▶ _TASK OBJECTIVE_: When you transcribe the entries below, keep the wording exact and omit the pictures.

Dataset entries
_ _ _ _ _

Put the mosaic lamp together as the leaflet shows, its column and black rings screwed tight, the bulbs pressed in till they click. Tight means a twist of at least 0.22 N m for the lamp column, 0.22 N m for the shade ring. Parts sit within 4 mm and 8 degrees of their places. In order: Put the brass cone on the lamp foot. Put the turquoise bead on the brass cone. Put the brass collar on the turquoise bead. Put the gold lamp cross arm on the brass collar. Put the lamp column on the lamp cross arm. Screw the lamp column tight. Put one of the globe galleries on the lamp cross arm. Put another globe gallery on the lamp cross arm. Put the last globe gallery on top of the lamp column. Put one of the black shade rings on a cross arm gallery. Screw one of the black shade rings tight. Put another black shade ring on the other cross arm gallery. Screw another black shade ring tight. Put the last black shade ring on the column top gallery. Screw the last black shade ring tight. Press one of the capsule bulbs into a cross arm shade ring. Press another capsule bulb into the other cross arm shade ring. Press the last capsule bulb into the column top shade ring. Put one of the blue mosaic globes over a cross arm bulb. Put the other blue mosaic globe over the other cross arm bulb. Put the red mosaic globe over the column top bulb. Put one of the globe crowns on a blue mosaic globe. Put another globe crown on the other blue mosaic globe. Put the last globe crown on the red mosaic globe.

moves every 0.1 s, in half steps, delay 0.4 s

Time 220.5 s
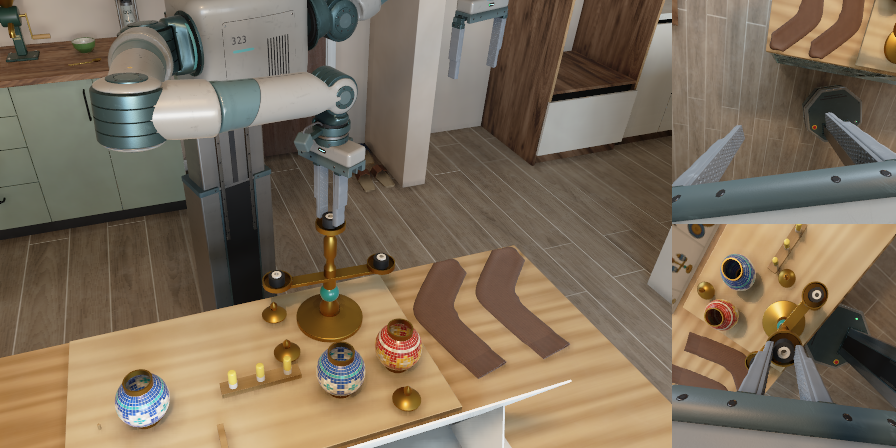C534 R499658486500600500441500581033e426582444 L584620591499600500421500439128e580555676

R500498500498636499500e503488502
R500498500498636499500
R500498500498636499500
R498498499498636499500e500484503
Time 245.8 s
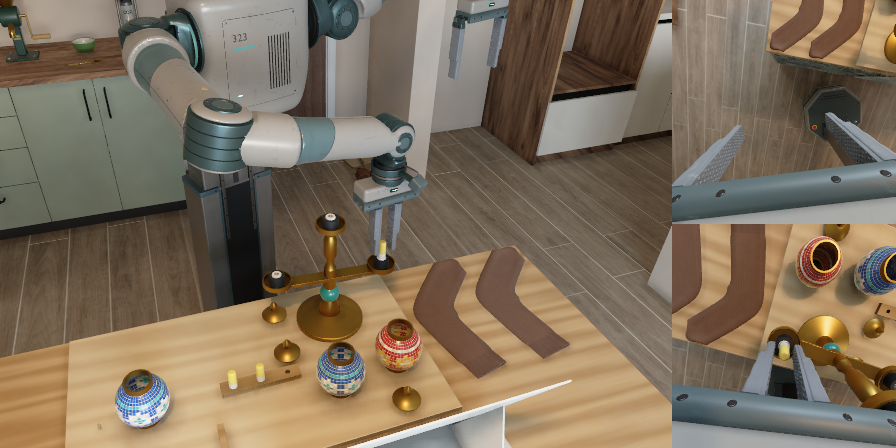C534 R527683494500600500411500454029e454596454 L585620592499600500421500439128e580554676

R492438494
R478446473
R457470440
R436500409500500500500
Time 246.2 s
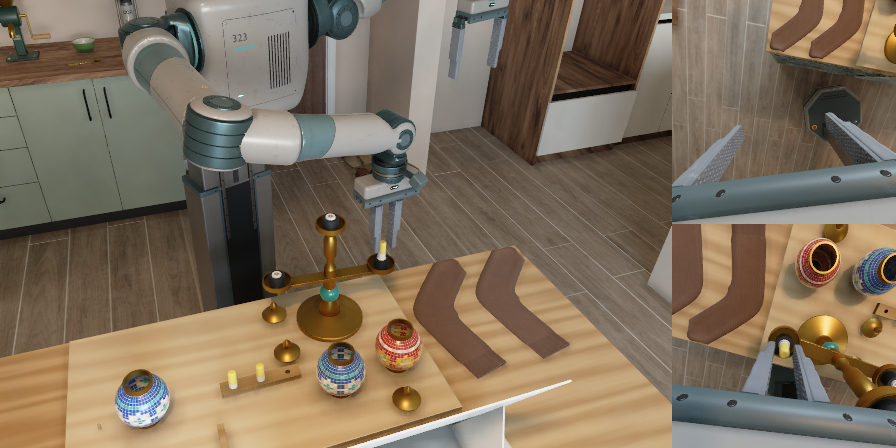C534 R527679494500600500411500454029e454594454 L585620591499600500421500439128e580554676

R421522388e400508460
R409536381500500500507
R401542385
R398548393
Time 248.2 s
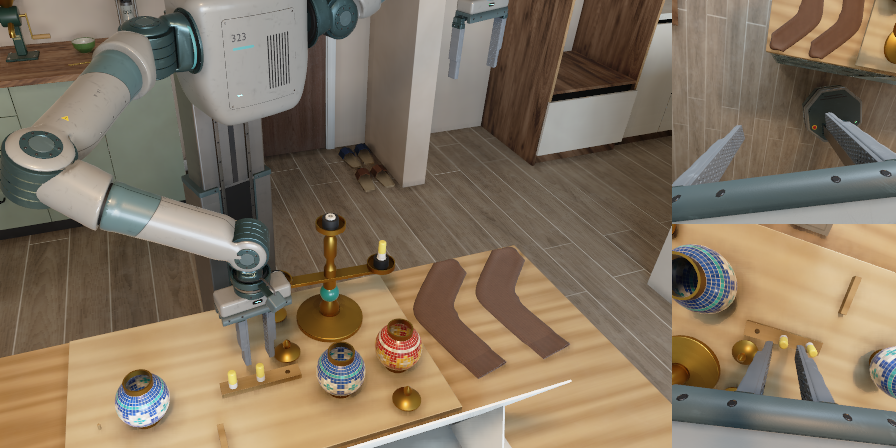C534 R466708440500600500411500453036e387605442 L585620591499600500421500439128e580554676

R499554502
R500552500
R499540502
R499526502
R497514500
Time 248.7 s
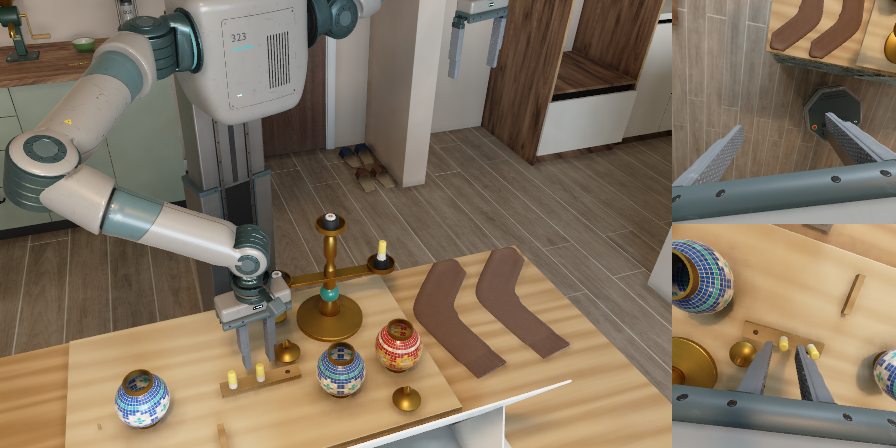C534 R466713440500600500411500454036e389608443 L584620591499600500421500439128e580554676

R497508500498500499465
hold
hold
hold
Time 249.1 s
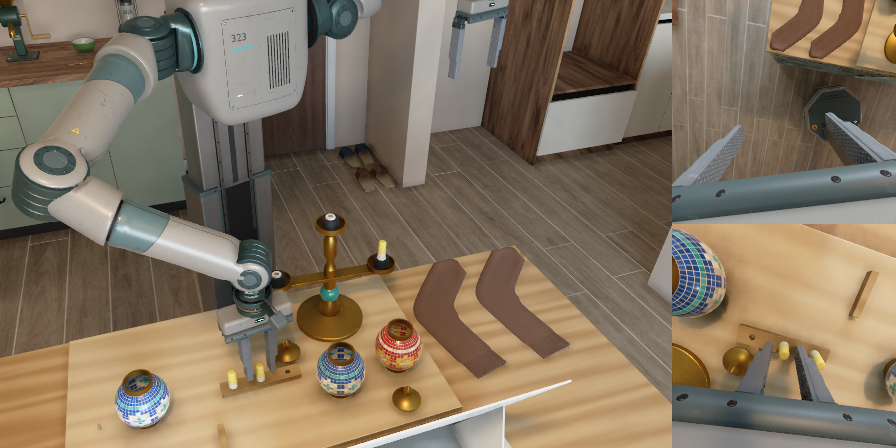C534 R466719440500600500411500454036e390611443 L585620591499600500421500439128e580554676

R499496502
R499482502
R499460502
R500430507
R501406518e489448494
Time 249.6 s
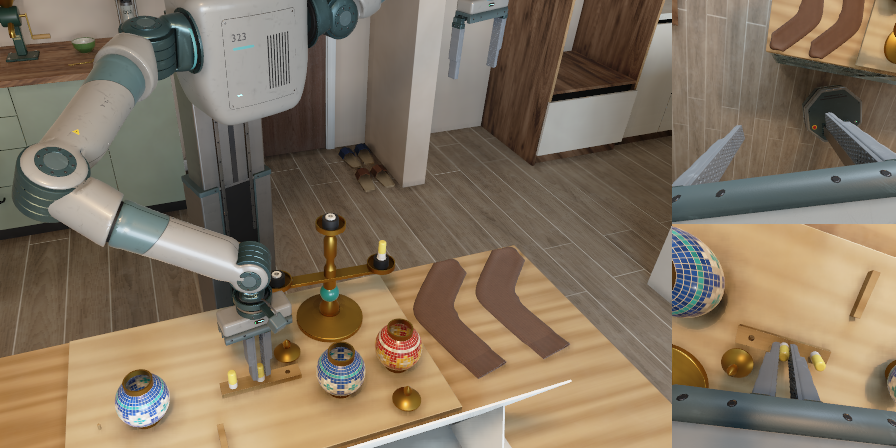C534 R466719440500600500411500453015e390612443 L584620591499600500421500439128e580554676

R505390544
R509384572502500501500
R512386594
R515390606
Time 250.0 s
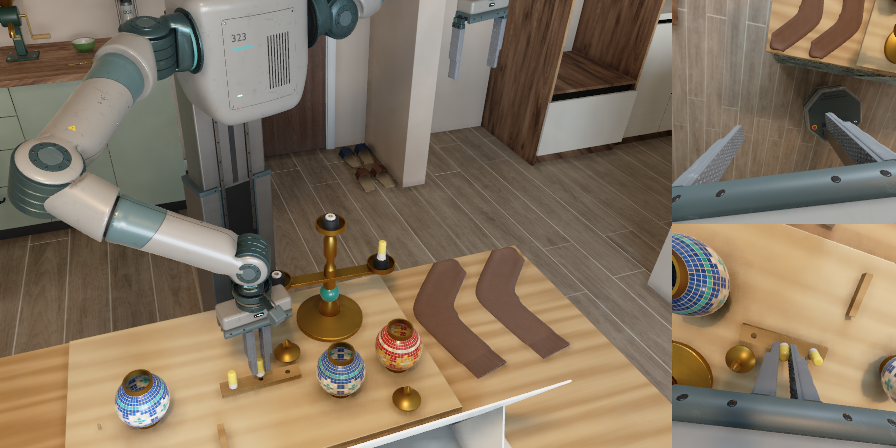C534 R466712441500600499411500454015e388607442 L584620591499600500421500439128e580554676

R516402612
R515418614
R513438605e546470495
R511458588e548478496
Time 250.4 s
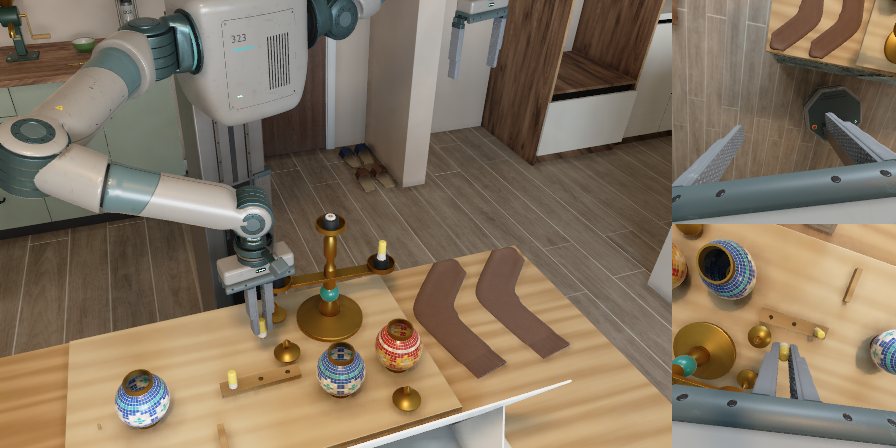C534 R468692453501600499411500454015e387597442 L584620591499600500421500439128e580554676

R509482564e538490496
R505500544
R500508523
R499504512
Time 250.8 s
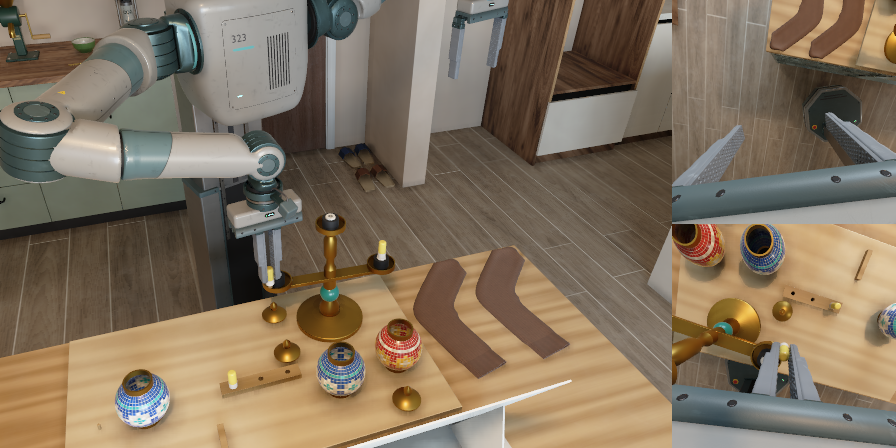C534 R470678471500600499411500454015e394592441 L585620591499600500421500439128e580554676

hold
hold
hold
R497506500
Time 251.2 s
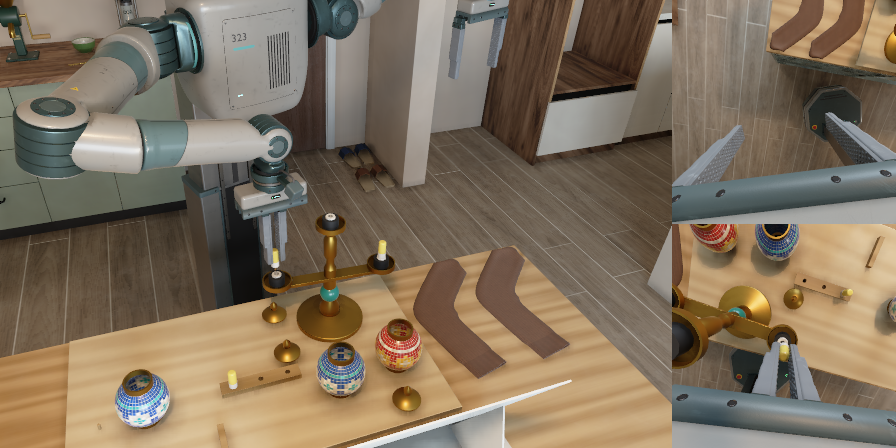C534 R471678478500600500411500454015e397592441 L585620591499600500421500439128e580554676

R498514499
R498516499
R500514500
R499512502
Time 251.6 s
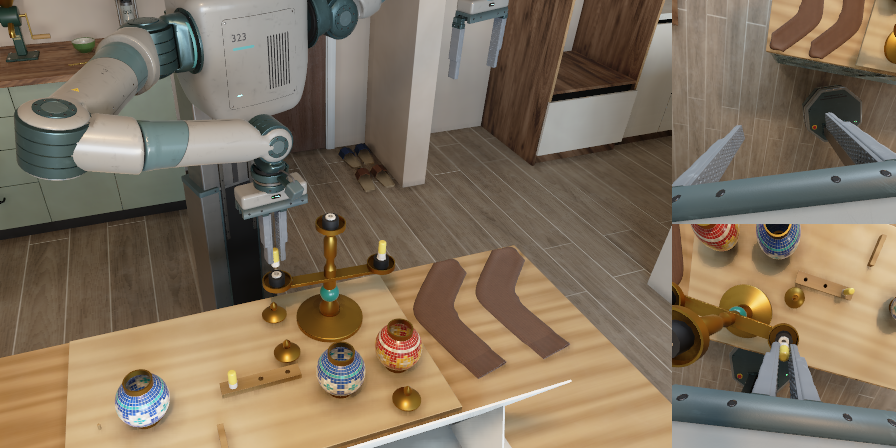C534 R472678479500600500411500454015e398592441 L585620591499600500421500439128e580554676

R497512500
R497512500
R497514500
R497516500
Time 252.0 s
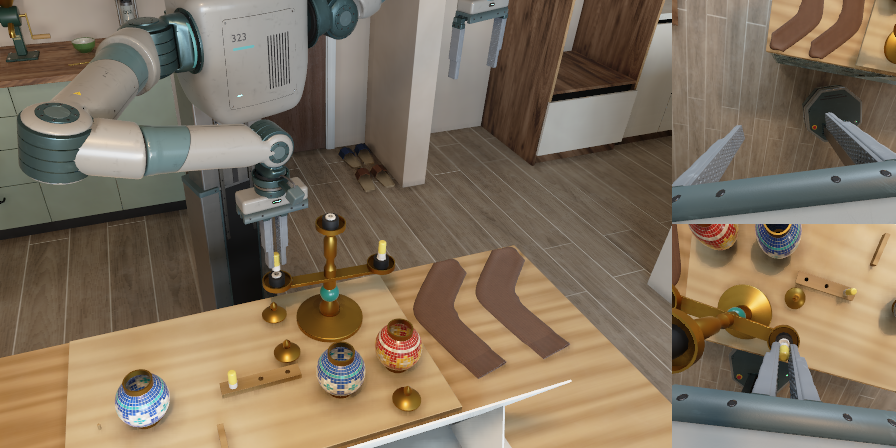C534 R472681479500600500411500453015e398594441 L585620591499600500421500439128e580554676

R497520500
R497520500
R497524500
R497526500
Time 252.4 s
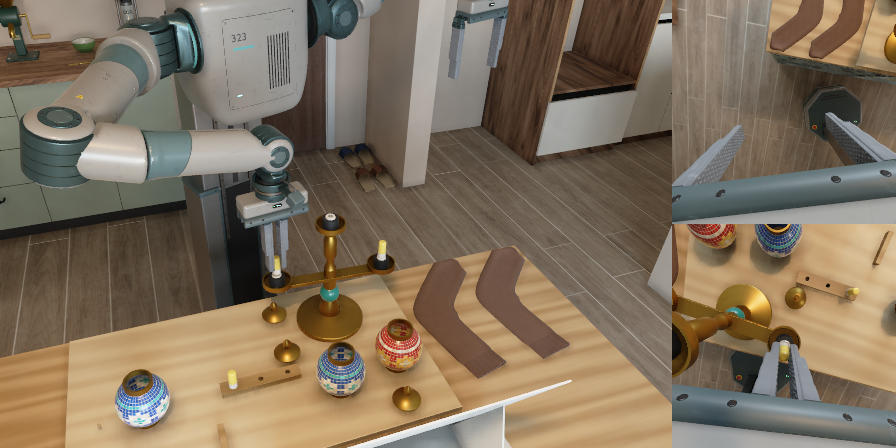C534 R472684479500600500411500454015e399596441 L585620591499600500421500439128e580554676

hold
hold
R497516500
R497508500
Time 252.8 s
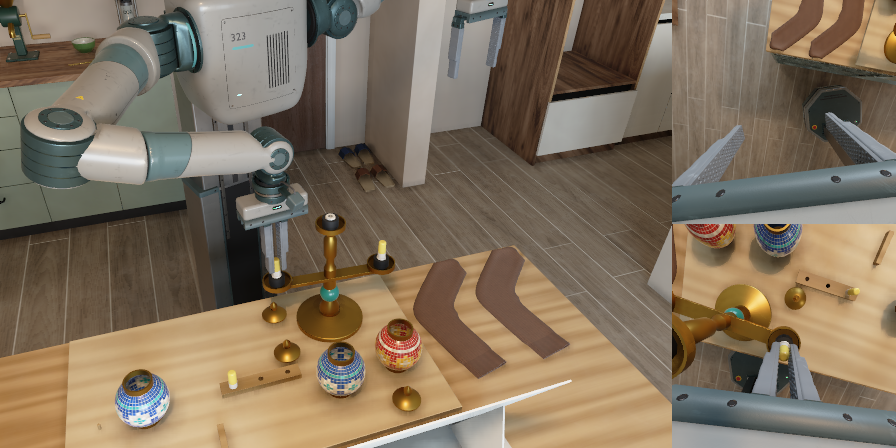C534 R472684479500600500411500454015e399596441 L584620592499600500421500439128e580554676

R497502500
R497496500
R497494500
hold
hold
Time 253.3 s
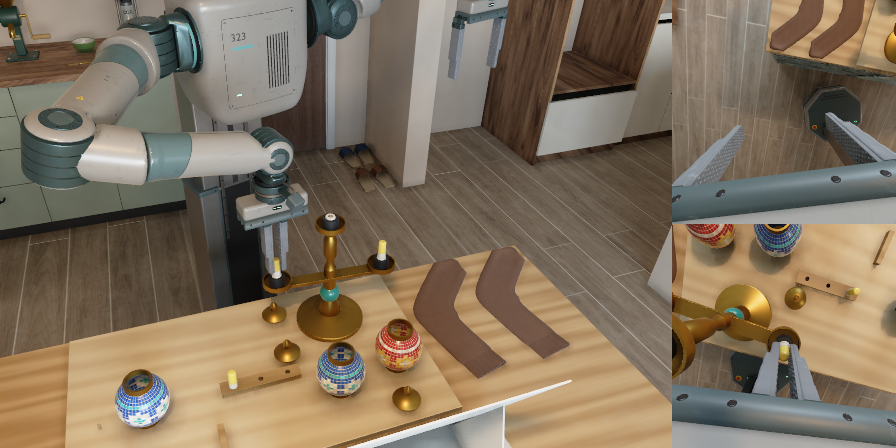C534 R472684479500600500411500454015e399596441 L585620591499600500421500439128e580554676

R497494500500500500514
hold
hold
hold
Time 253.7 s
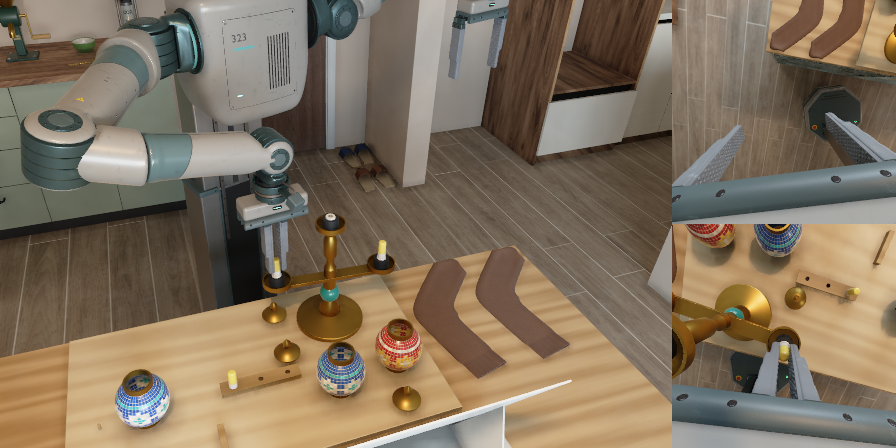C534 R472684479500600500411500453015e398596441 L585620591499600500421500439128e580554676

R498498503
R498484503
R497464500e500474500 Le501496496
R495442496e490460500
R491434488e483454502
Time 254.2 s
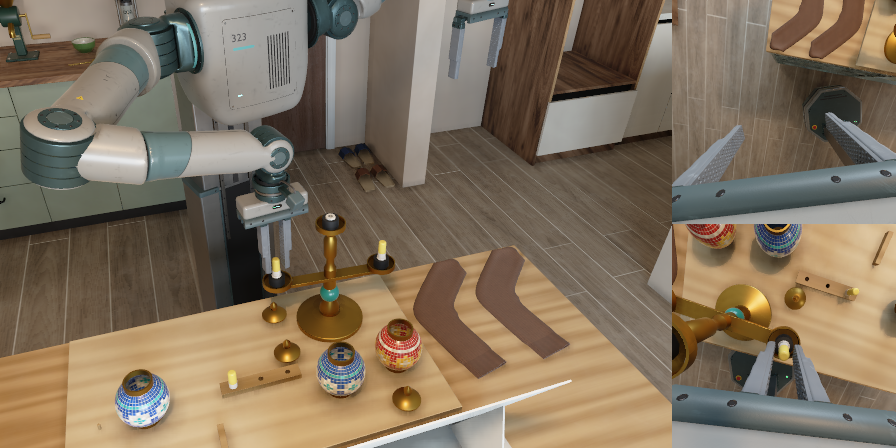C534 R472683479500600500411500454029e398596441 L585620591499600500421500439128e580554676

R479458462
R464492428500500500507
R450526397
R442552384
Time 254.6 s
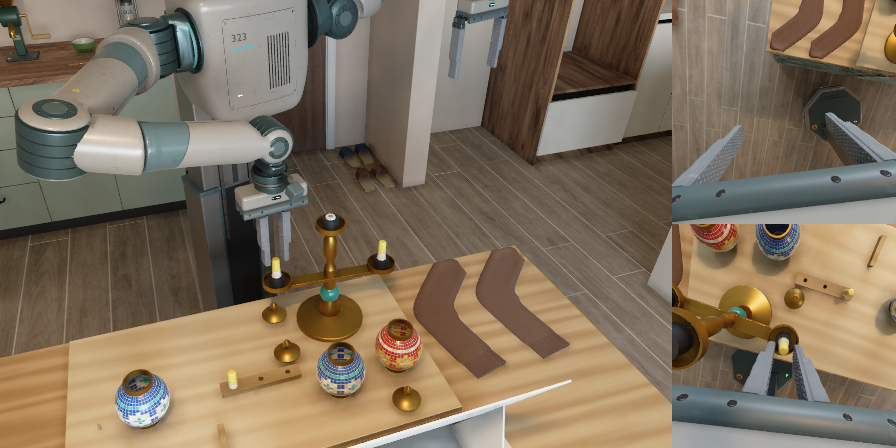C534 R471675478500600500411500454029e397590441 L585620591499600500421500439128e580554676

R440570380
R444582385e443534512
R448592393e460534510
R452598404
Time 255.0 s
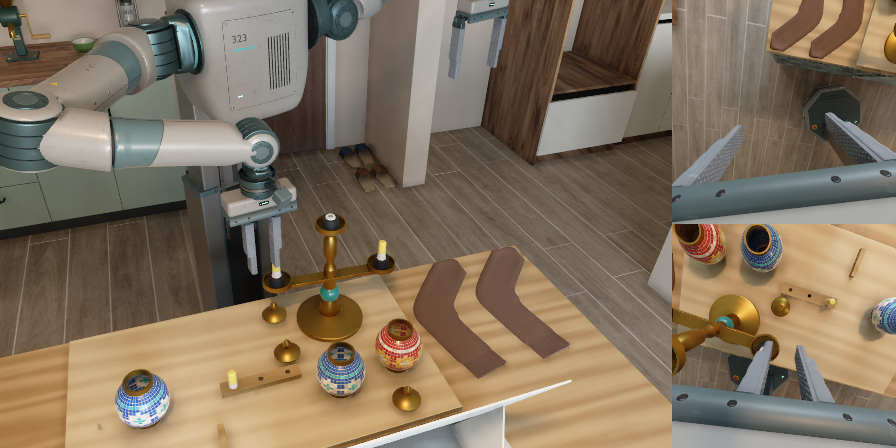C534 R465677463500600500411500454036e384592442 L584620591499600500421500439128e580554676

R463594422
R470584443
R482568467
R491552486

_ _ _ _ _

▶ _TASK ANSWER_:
Put the mosaic lamp together as the leaflet shows, its column and black rings screwed tight, the bulbs pressed in till they click. Tight means a twist of at least 0.22 N m for the lamp column, 0.22 N m for the shade ring. Parts sit within 4 mm and 8 degrees of their places. In order: Put the brass cone on the lamp foot. Put the turquoise bead on the brass cone. Put the brass collar on the turquoise bead. Put the gold lamp cross arm on the brass collar. Put the lamp column on the lamp cross arm. Screw the lamp column tight. Put one of the globe galleries on the lamp cross arm. Put another globe gallery on the lamp cross arm. Put the last globe gallery on top of the lamp column. Put one of the black shade rings on a cross arm gallery. Screw one of the black shade rings tight. Put another black shade ring on the other cross arm gallery. Screw another black shade ring tight. Put the last black shade ring on the column top gallery. Screw the last black shade ring tight. Press one of the capsule bulbs into a cross arm shade ring. Press another capsule bulb into the other cross arm shade ring. Press the last capsule bulb into the column top shade ring. Put one of the blue mosaic globes over a cross arm bulb. Put the other blue mosaic globe over the other cross arm bulb. Put the red mosaic globe over the column top bulb. Put one of the globe crowns on a blue mosaic globe. Put another globe crown on the other blue mosaic globe. Put the last globe crown on the red mosaic globe.

moves every 0.1 s, in half steps, delay 0.4 s

Time 220.5 s
C534 R499658486500600500441500581033e426582444 L584620591499600500421500439128e580555676

R500498500498636499500e503488502
R500498500498636499500
R500498500498636499500
R498498499498636499500e500484503
Time 245.8 s
C534 R527683494500600500411500454029e454596454 L585620592499600500421500439128e580554676

R492438494
R478446473
R457470440
R436500409500500500500
Time 246.2 s
C534 R527679494500600500411500454029e454594454 L585620591499600500421500439128e580554676

R421522388e400508460
R409536381500500500507
R401542385
R398548393
Time 248.2 s
C534 R466708440500600500411500453036e387605442 L585620591499600500421500439128e580554676

R499554502
R500552500
R499540502
R499526502
R497514500
Time 248.7 s
C534 R466713440500600500411500454036e389608443 L584620591499600500421500439128e580554676

R497508500498500499465
hold
hold
hold
Time 249.1 s
C534 R466719440500600500411500454036e390611443 L585620591499600500421500439128e580554676

R499496502
R499482502
R499460502
R500430507
R501406518e489448494
Time 249.6 s
C534 R466719440500600500411500453015e390612443 L584620591499600500421500439128e580554676

R505390544
R509384572502500501500
R512386594
R515390606
Time 250.0 s
C534 R466712441500600499411500454015e388607442 L584620591499600500421500439128e580554676

R516402612
R515418614
R513438605e546470495
R511458588e548478496
Time 250.4 s
C534 R468692453501600499411500454015e387597442 L584620591499600500421500439128e580554676

R509482564e538490496
R505500544
R500508523
R499504512
Time 250.8 s
C534 R470678471500600499411500454015e394592441 L585620591499600500421500439128e580554676

hold
hold
hold
R497506500
Time 251.2 s
C534 R471678478500600500411500454015e397592441 L585620591499600500421500439128e580554676

R498514499
R498516499
R500514500
R499512502
Time 251.6 s
C534 R472678479500600500411500454015e398592441 L585620591499600500421500439128e580554676

R497512500
R497512500
R497514500
R497516500
Time 252.0 s
C534 R472681479500600500411500453015e398594441 L585620591499600500421500439128e580554676

R497520500
R497520500
R497524500
R497526500
Time 252.4 s
C534 R472684479500600500411500454015e399596441 L585620591499600500421500439128e580554676

hold
hold
R497516500
R497508500
Time 252.8 s
C534 R472684479500600500411500454015e399596441 L584620592499600500421500439128e580554676

R497502500
R497496500
R497494500
hold
hold
Time 253.3 s
C534 R472684479500600500411500454015e399596441 L585620591499600500421500439128e580554676

R497494500500500500514
hold
hold
hold
Time 253.7 s
C534 R472684479500600500411500453015e398596441 L585620591499600500421500439128e580554676

R498498503
R498484503
R497464500e500474500 Le501496496
R495442496e490460500
R491434488e483454502
Time 254.2 s
C534 R472683479500600500411500454029e398596441 L585620591499600500421500439128e580554676

R479458462
R464492428500500500507
R450526397
R442552384
Time 254.6 s
C534 R471675478500600500411500454029e397590441 L585620591499600500421500439128e580554676

R440570380
R444582385e443534512
R448592393e460534510
R452598404
Time 255.0 s
C534 R465677463500600500411500454036e384592442 L584620591499600500421500439128e580554676

R463594422
R470584443
R482568467
R491552486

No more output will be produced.